The Gujral lab is now focusing on providing more evidence for the efficacy of these drugs in mice to make clinical trials a reality. While this work is exciting and shows promise in therapeutic applications, why these kinase inhibitors could reduce subcutaneous tumor growth or reduce bone tumor growth in combination with chemotherapy, but not alone, is still an outstanding question. The Gujral lab now seeks to answer this question by understanding the complex relationship between chemotherapy, kinase inhibition and the bone microenvironment. Through understanding this observed synergy that led to reduced tumor growth, the Gujral Lab hopes to “not only elucidate general trends of therapeutic resistance, but help pinpoint optimal combinations of therapies to provide better and more lasting care to CRPC patients,” Dr. Bello states.


This work was funded by the National Cancer Institute, the Fred Hutch Interdisciplinary Training Grant Dual Mentor Fellowship in Cancer Research, the National Science Foundation, the American Cancer Society, The Ben and Catherine Ivy Foundation, The Concern Foundation, the Pacific Northwest Prostate Cancer Specialized Program of Research Excellence, the Congressionally Directed Medical Research Programs Award, the American Association for Cancer Research and the MD Anderson Cancer Center Prostate Cancer.

UW/Fred Hutch Cancer Consortium members Dr. Peter Nelson and Dr. Taran Gujral contributed to this work.

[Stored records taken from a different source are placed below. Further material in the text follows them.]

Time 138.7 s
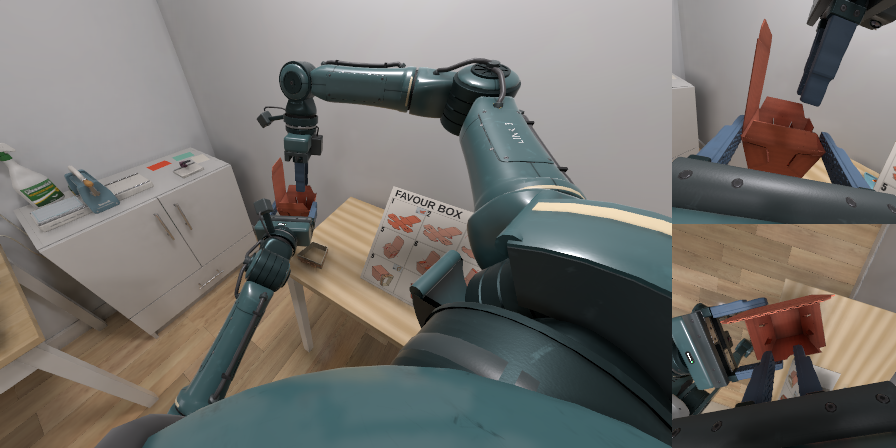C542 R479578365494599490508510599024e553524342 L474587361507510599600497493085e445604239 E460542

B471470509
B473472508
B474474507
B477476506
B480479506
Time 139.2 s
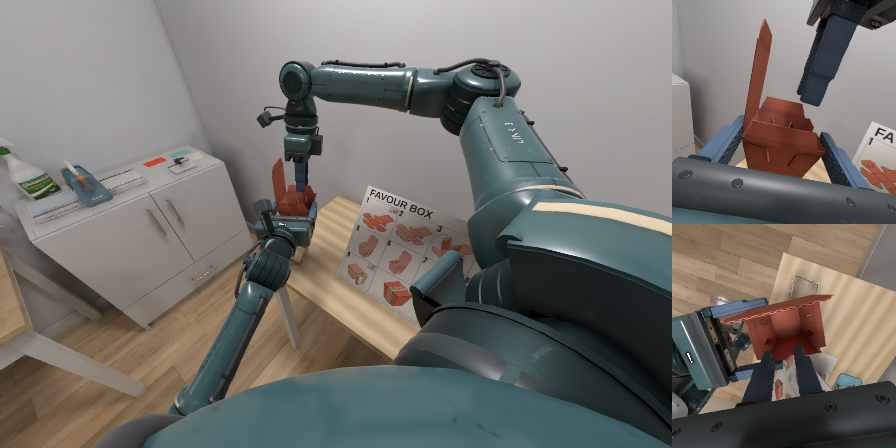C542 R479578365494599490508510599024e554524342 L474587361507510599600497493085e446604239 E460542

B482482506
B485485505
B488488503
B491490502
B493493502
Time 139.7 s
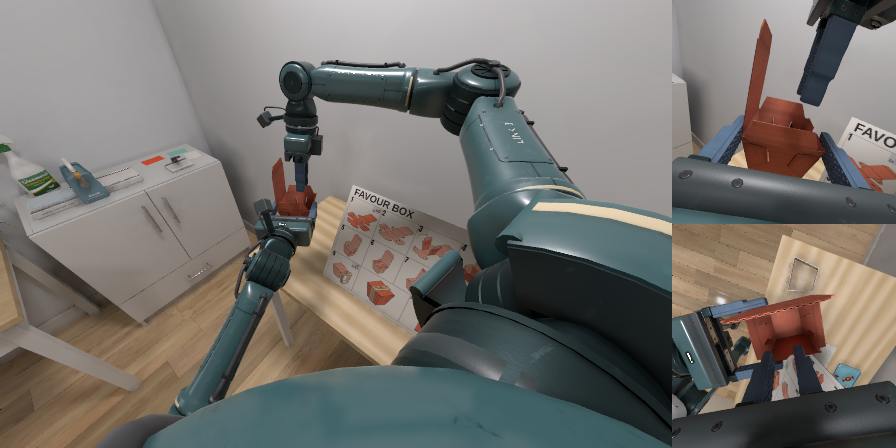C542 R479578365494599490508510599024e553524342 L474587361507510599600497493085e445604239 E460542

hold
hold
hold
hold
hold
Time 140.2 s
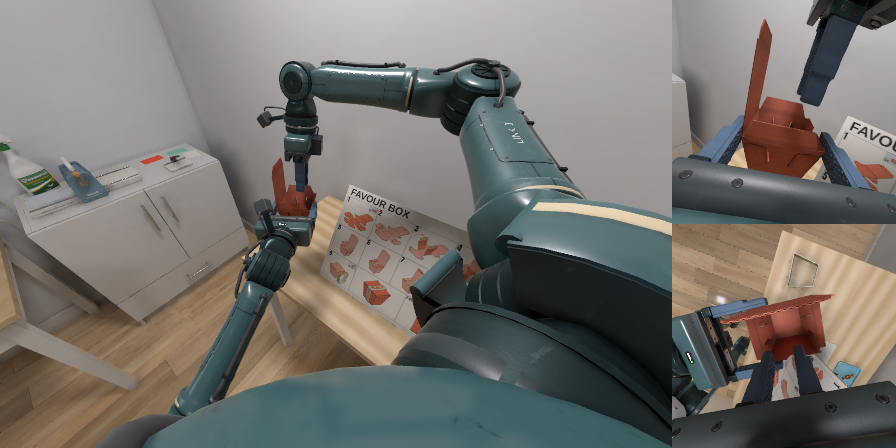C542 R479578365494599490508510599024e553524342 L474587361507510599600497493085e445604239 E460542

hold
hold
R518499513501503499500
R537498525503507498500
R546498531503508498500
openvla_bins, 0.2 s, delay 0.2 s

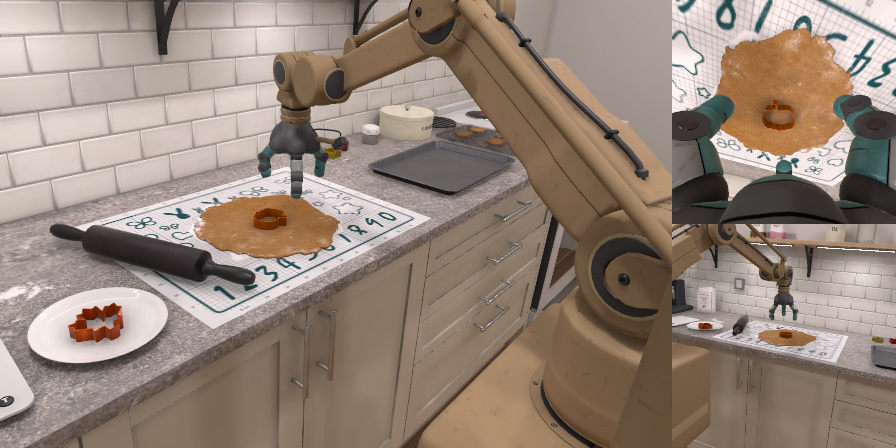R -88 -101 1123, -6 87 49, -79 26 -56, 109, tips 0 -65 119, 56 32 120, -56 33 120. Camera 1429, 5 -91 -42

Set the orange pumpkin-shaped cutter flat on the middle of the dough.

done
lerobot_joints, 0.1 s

Bello T, Paindelli C, Diaz-Gomez LA, Melchiorri A, Mikos AG, Nelson PS, Dondossola E, Gujral TS. Computational modeling identifies multitargeted kinase inhibitors as effective therapies for metastatic, castration-resistant prostate cancer. Proc Natl Acad Sci U S A. 2021 Oct 5;118(40):e2103623118. doi: 10.1073/pnas.2103623118. Epub 2021 Sep 30. PMID: 34593636; PMCID: PMC8501846.